Now, it is quite certain that when we proclaim today that there is “no salvation outside the Church,” many Catholics rise up incredulously and affirm that this is nonsense, that otherwise those not in the Church must be condemned to hell. The fact is, however, that this remains a crucial tenet of interest to all mankind. As Catholics we are bound to affirm what the Church has always affirmed, because the Church is the repository of all truth: God made man and the Son of God was made man to be crucified for the salvation of all men. Can there possibly be any other source of salvation outside of the Son of God, Our Lord Jesus Christ? Can we as Catholics accept that Luther, Buddha or Mohammed are also means of eternal salvation? Are they also in heaven seated at the right hand of God? Yet today, despite the absurdity, many Catholics no longer accept that there is “no salvation outside the Church.”
Protestants or Buddhists who achieve their salvation through an act of love for God – in effect, implicitly a baptism of desire – do so through Christ and His Church. The Church teaches that no man is saved except through Our Lord Jesus Christ. This, as Catholics, is what we must believe, for it is what the Church has always taught. There is no other God, no other truth, no other salvation but Christ Jesus. This is the center, the foundation, the goal of our Christian life, and it will one day be the crowning glory of our Christian life. There is nothing, in a word, outside of Christ Jesus who is our only joy on earth and in heaven.

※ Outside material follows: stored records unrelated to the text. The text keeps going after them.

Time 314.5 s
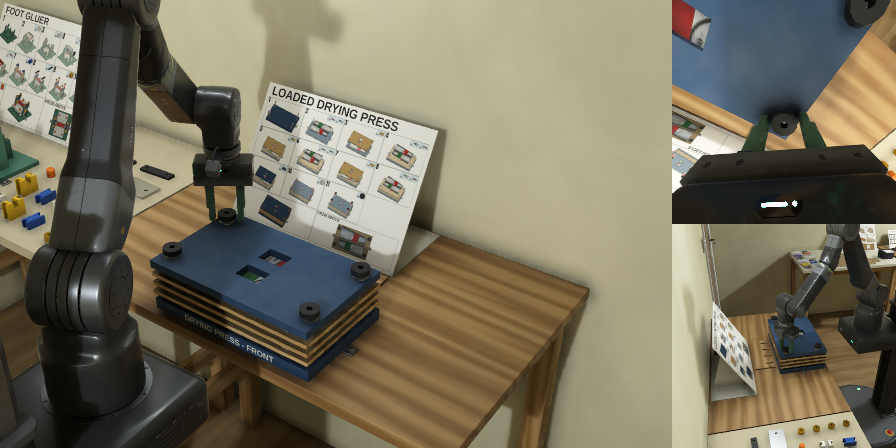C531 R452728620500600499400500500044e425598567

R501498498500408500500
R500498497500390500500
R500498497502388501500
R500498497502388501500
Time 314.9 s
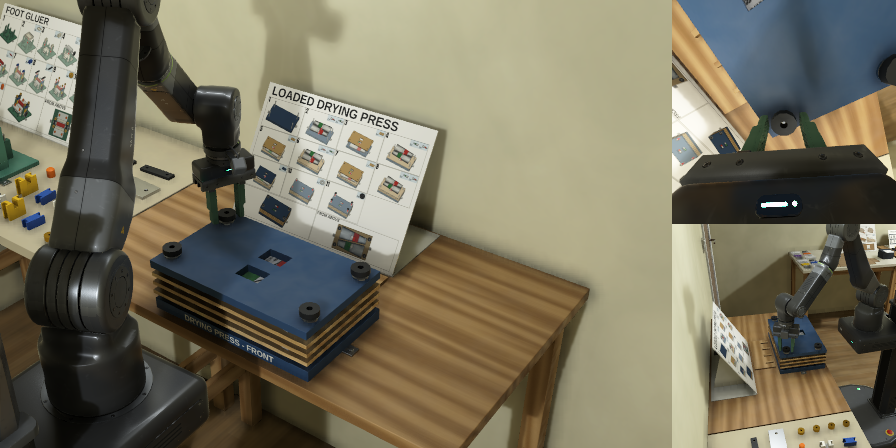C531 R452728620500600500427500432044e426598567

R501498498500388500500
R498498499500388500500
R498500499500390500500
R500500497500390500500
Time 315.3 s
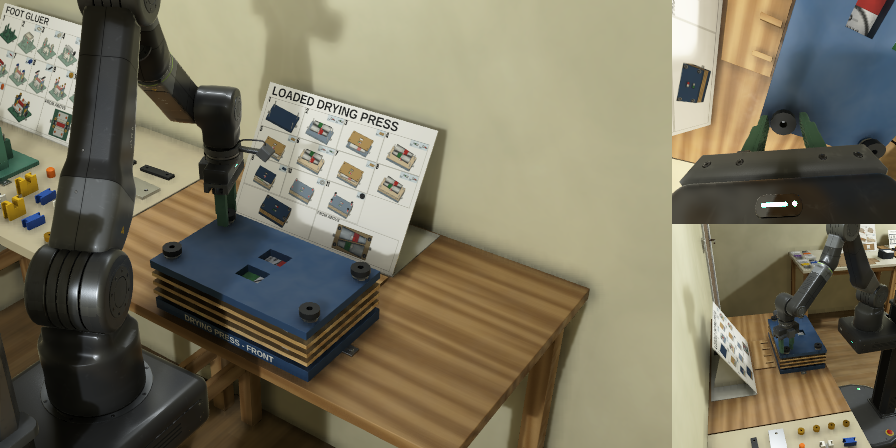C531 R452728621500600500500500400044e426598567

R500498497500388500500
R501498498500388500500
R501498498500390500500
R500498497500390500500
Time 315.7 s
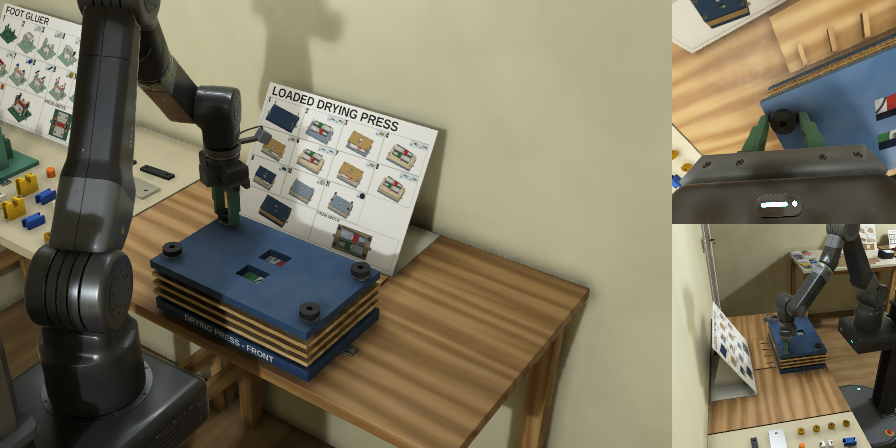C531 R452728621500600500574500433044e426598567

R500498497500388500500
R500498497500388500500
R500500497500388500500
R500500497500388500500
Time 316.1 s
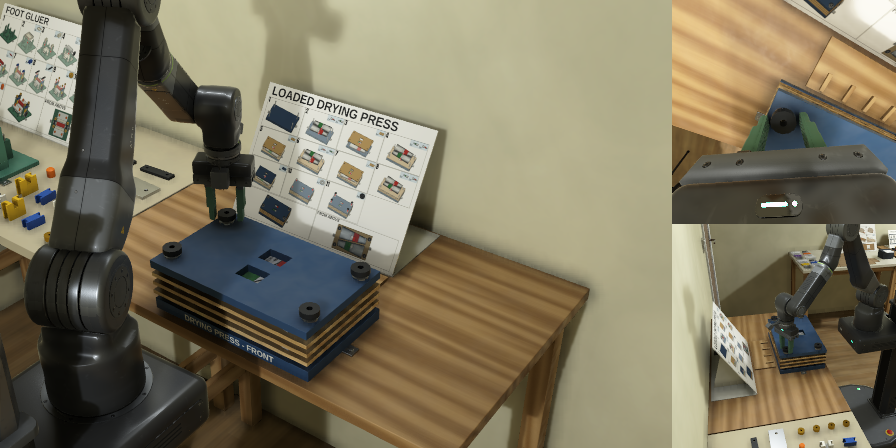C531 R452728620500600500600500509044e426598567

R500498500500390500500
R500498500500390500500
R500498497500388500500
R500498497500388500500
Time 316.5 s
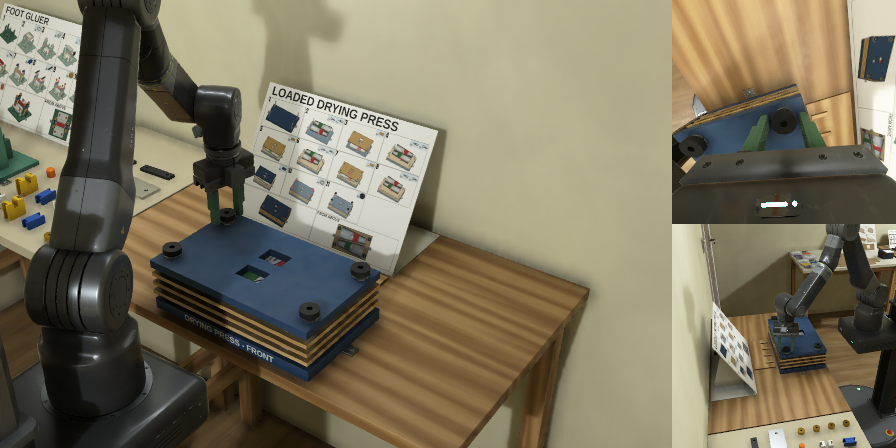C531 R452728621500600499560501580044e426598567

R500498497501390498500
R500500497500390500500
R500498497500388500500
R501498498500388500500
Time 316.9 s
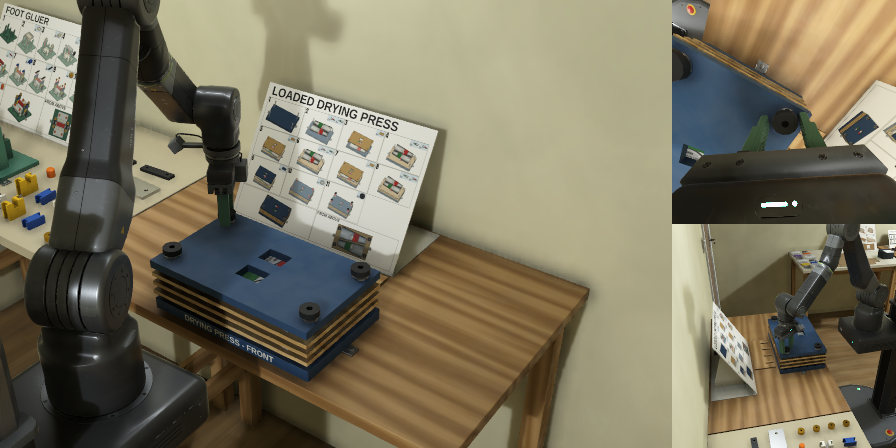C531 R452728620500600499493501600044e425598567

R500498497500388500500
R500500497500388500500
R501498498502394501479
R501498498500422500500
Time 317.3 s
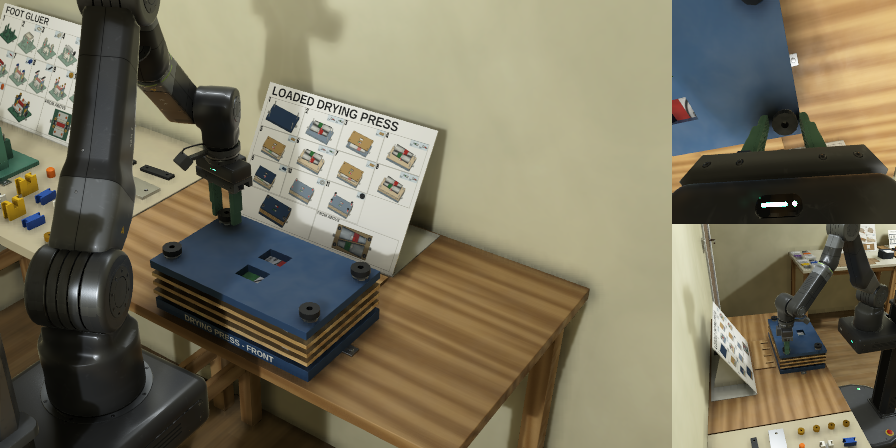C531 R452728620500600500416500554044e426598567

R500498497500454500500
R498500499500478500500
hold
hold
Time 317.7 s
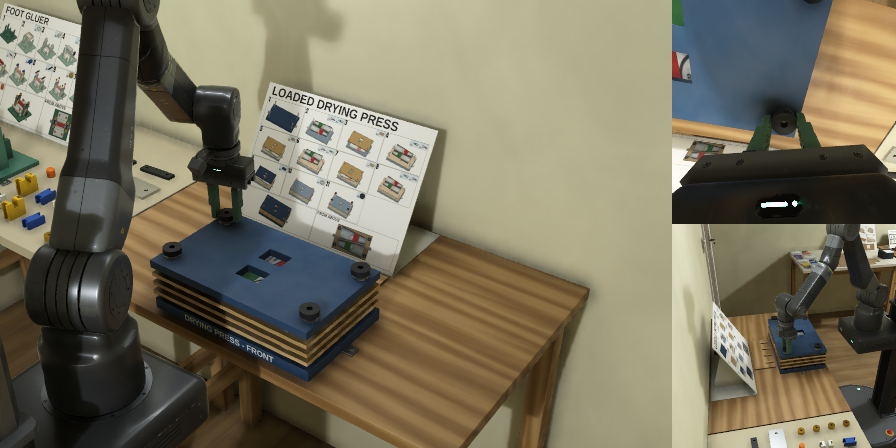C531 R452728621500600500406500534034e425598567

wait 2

The Holy Sacrifice of the Mass
You understand, I am sure, how important it is to affirm these truths. Jesus Himself, and not ourselves, chose the means for us to receive His Grace. The means He chose was the Cross -, and He chose that the Cross – and His Sacrifice upon it be continued on earth upon our altars. There is no other place but upon our altars that Christ’s Calvary is continued in this world. Catholics in every age have understood the enormity of the Holy Sacrifice of the Mass. Our ancestors most certainly understood it, our ancestors who built the worthy church buildings, which adorn your country, and the extraordinary cathedrals and basilicas of Europe. Visitors the world over come to these shrines to stand in awe before the splendor of the labor and genius of our ancestors of a thousand years ago. Why did they erect such monuments, expending decade upon decade of their fragile lives to bringing forth these magnificent cathedrals? For the sake of the altar of Our Lord Jesus Christ, and for the sake of the Holy Sacrifice of the Mass which is celebrated upon it.And it was Christ Himself who wished it.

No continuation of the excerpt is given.